Trichuris species are helminths with favourable characteristics for therapeutic use. Their life cycle minimises the risk of inadvertent colonisation. Trichuris ova mature in the soil and are ingested by the host. Ova hatch in the duodenum, releasing larvae that ultimately grow in 6–8 weeks into adult worms. They migrate to the terminal ileum and colon but do not invade the host. Worms can remain viable for 1–2 years in the natural host. Adult worms release ova that are shed into the stool. These ova are immature and are not capable of colonising another host until they incubate in the soil for several weeks to allow embryonation.

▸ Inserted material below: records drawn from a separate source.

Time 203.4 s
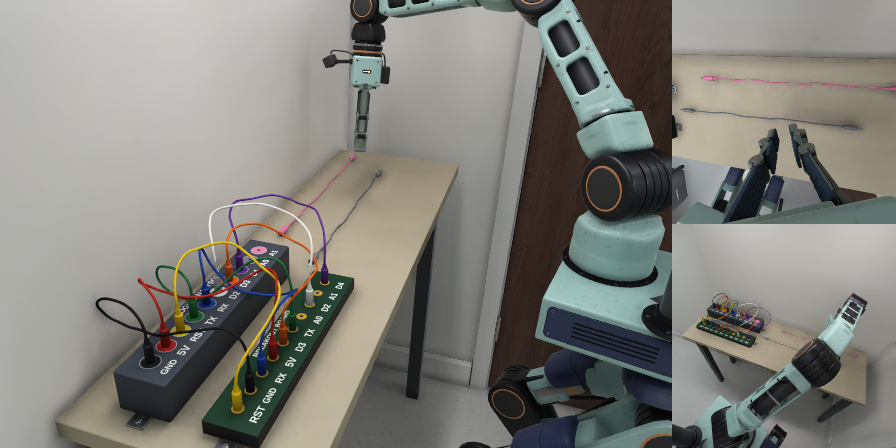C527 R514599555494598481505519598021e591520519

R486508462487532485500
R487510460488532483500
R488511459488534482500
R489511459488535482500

We chose T suis as the helminth to colonise subjects in this study. T suis, the porcine whipworm, is genetically related to T trichiura, the human whipworm. T suis is not a natural human parasite but it has been shown experimentally to colonise humans briefly without causing disease.8 The ova can be produced using pathogen free pigs, and processed to assure absence of biological contaminants.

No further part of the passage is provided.